Too many actors are making bad movies, and nothing can stop them

July 29, 1992|By David Kronke | David Kronke,Los Angeles Daily News

It's the age-old question: Genetics or environment?

Are certain actors by some defect of birth destined to appear in ungodly strings of awful films, or do they plummet to the depths of career degradation once they find themselves firmly entrenched in Hollywood?

It's a pertinent question, as this summer is shaping up as one of the worst, aesthetically speaking, in recent memory. Films have opened big, but audiences all but disappear after a couple of weekends.

Way too many actors seem to be making careers out of churning out assembly-line-processed, sorry movies. Consider this -- if Boeing marketed airplanes without wings or McDonald's came out with the McBotulism burger, there would be a tremendous uproar, yet nothing is done about horrible movies.

And so they continue.
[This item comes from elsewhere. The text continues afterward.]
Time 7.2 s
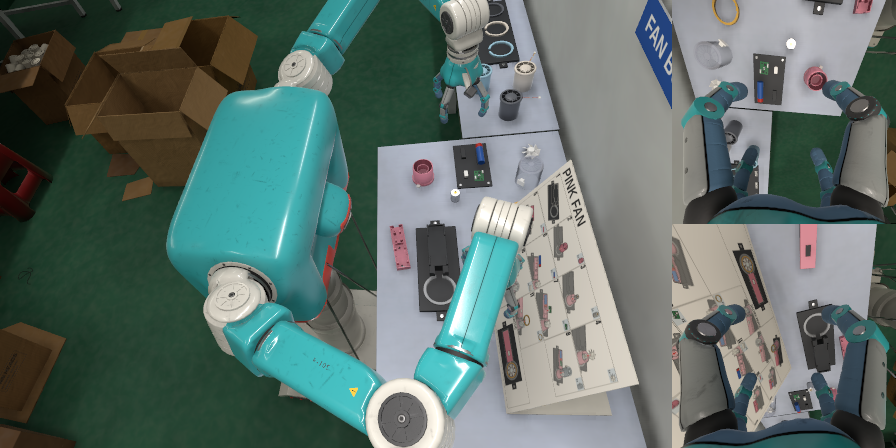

Scientists doggedly and devotedly continue to investigate the problem of why, and have come up with the following list of a few of the phenomena that account for the perpetual presence of the celluloid equivalent of wingless airplanes.

The "Saturday Night Live"/"SCTV" curse. In which once-brilliant comedians are relegated to loping hopelessly through the same sort of junk they once mocked.

The a-hit-or-two-long-ago wonder. In which studio executives with selective memories allow stars whose appeal has dissipated to continue to churn out embarrassing variations on long-tired themes.

The ego-out-of-control. If you weren't surrounded by sycophants, you'd know who you are.

The oddball force that Hollywood simply cannot harness. Bankers, businessmen and attorneys -- that is, the guys who run the studios -- just don't get these people, so they shoehorn them into projects they likewise don't understand. No one wins.

The I'm-trying-to-extend-my-scope-even-if-nobody-cares star. Bruce Willis and "In Country." Goldie Hawn with "Deceived" and "Crisscross." Patrick Swayze in "City of Joy." Sylvester Stallone and comedy.

The just-give-me-the-money cynic. OK. Hack. We said it.

And here is a short list of those stars whose very name on a theater marquee spells almost-imminent disaster. In most cases, those named below fit in a number of the above categories.

Remember -- we're not saying these people aren't good actors (though we're not denying that, either). We're just suggesting that maybe these folks could be just a smidgen more discerning in their choice of material in the future. If, in fact, they have a future. Or a choice.

* Chevy Chase. He turned a smirking stumblebum into a cottage industry and then learned to sleepwalk through bad movies. He's sired enough dogs to open a kennel. Examples: "Modern Problems," "Fletch Lives," "Three Amigos," "Under the Rainbow" -- gee, the list goes on and on, let's just get to his latest dud -- "Memoirs of an Invisible Man." For the sake of moviegoers, here's hoping his Fox network late-night talk show comes through.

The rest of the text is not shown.